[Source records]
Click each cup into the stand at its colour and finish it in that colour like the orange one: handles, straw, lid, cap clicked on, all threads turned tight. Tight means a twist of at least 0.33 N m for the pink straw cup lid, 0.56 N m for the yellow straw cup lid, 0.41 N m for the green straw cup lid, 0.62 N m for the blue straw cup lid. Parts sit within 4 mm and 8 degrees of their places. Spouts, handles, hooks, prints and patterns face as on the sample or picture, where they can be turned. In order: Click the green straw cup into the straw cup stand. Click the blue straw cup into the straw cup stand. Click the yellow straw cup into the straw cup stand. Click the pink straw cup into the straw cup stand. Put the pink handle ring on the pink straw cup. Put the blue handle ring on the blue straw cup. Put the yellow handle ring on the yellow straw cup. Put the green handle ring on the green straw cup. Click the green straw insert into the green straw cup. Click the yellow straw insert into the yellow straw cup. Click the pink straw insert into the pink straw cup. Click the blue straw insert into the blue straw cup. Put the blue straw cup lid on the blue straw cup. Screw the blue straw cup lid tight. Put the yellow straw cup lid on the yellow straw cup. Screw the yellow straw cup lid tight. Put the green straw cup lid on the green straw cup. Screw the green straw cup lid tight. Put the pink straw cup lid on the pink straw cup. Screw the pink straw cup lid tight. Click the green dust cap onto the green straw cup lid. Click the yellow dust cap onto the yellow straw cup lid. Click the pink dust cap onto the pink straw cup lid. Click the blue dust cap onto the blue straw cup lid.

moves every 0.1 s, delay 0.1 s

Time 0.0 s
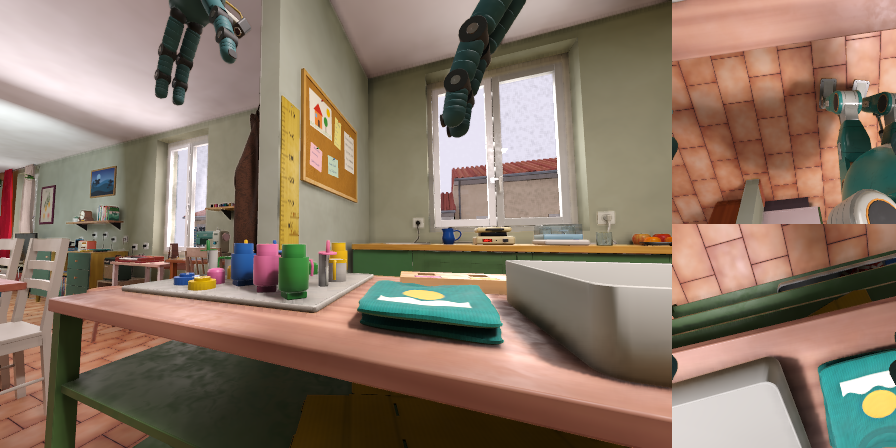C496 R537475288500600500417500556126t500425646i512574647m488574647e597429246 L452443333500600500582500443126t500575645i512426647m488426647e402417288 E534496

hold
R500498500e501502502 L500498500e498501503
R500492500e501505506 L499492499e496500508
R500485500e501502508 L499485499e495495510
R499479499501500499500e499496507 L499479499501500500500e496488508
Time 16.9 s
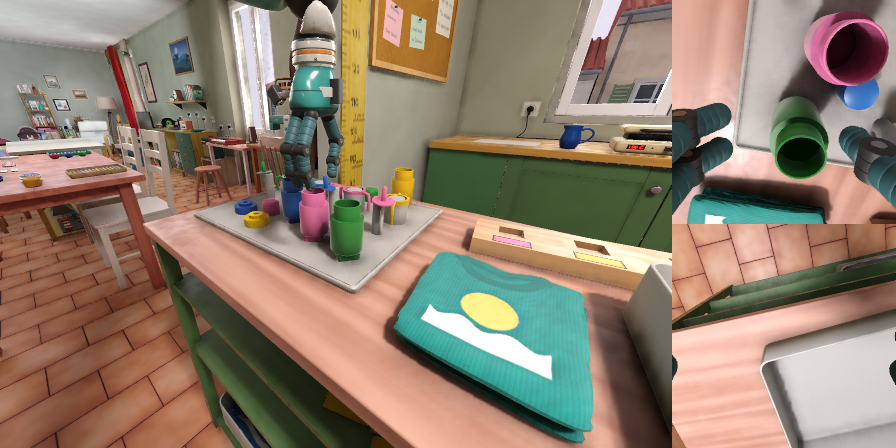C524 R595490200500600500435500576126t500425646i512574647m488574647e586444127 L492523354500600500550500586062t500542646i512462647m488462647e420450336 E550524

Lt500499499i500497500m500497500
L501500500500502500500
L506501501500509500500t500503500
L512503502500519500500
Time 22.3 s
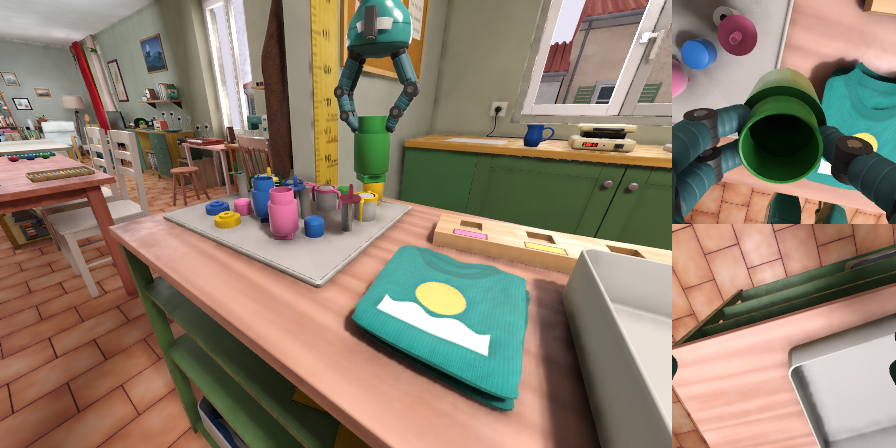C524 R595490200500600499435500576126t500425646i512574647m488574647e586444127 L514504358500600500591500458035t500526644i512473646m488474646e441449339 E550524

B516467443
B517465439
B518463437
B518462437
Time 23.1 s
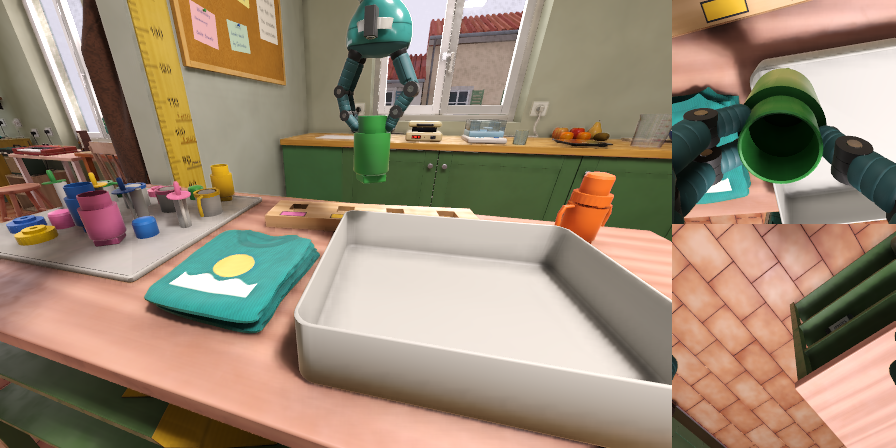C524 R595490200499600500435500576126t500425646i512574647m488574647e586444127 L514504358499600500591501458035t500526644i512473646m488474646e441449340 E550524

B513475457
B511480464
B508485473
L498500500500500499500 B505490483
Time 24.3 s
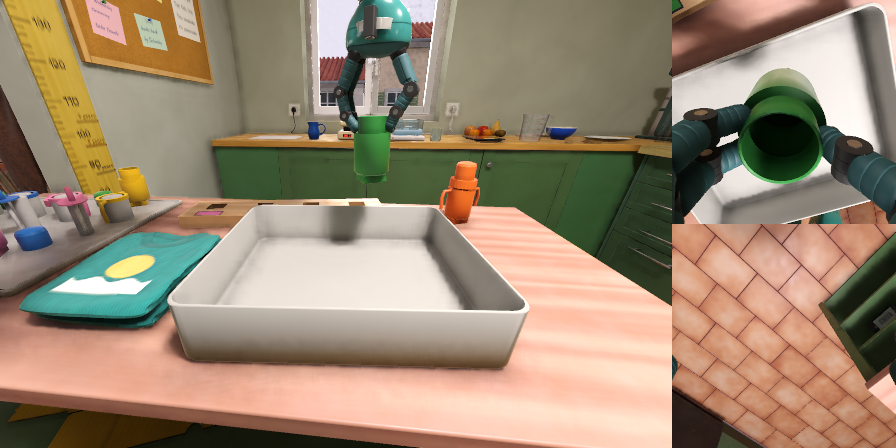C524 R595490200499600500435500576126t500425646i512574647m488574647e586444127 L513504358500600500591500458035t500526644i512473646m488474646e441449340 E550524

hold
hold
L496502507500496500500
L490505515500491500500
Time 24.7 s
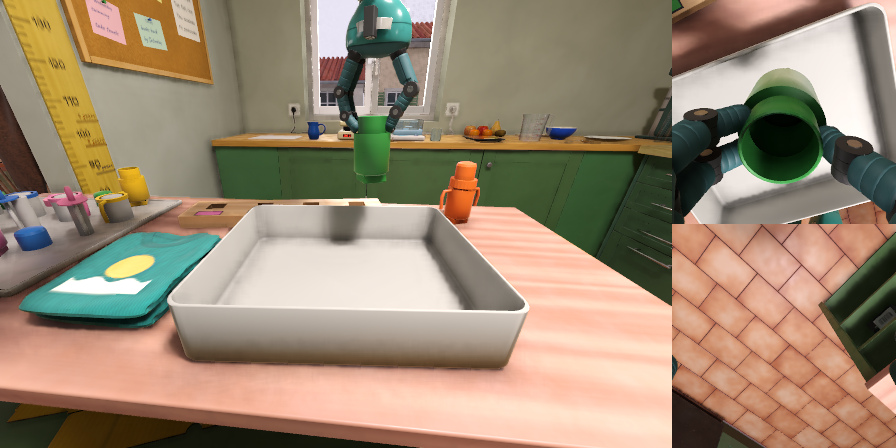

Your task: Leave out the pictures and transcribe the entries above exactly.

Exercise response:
Click each cup into the stand at its colour and finish it in that colour like the orange one: handles, straw, lid, cap clicked on, all threads turned tight. Tight means a twist of at least 0.33 N m for the pink straw cup lid, 0.56 N m for the yellow straw cup lid, 0.41 N m for the green straw cup lid, 0.62 N m for the blue straw cup lid. Parts sit within 4 mm and 8 degrees of their places. Spouts, handles, hooks, prints and patterns face as on the sample or picture, where they can be turned. In order: Click the green straw cup into the straw cup stand. Click the blue straw cup into the straw cup stand. Click the yellow straw cup into the straw cup stand. Click the pink straw cup into the straw cup stand. Put the pink handle ring on the pink straw cup. Put the blue handle ring on the blue straw cup. Put the yellow handle ring on the yellow straw cup. Put the green handle ring on the green straw cup. Click the green straw insert into the green straw cup. Click the yellow straw insert into the yellow straw cup. Click the pink straw insert into the pink straw cup. Click the blue straw insert into the blue straw cup. Put the blue straw cup lid on the blue straw cup. Screw the blue straw cup lid tight. Put the yellow straw cup lid on the yellow straw cup. Screw the yellow straw cup lid tight. Put the green straw cup lid on the green straw cup. Screw the green straw cup lid tight. Put the pink straw cup lid on the pink straw cup. Screw the pink straw cup lid tight. Click the green dust cap onto the green straw cup lid. Click the yellow dust cap onto the yellow straw cup lid. Click the pink dust cap onto the pink straw cup lid. Click the blue dust cap onto the blue straw cup lid.

moves every 0.1 s, delay 0.1 s

Time 0.0 s
C496 R537475288500600500417500556126t500425646i512574647m488574647e597429246 L452443333500600500582500443126t500575645i512426647m488426647e402417288 E534496

hold
R500498500e501502502 L500498500e498501503
R500492500e501505506 L499492499e496500508
R500485500e501502508 L499485499e495495510
R499479499501500499500e499496507 L499479499501500500500e496488508
Time 16.9 s
C524 R595490200500600500435500576126t500425646i512574647m488574647e586444127 L492523354500600500550500586062t500542646i512462647m488462647e420450336 E550524

Lt500499499i500497500m500497500
L501500500500502500500
L506501501500509500500t500503500
L512503502500519500500
Time 22.3 s
C524 R595490200500600499435500576126t500425646i512574647m488574647e586444127 L514504358500600500591500458035t500526644i512473646m488474646e441449339 E550524

B516467443
B517465439
B518463437
B518462437
Time 23.1 s
C524 R595490200499600500435500576126t500425646i512574647m488574647e586444127 L514504358499600500591501458035t500526644i512473646m488474646e441449340 E550524

B513475457
B511480464
B508485473
L498500500500500499500 B505490483
Time 24.3 s
C524 R595490200499600500435500576126t500425646i512574647m488574647e586444127 L513504358500600500591500458035t500526644i512473646m488474646e441449340 E550524

hold
hold
L496502507500496500500
L490505515500491500500
Time 24.7 s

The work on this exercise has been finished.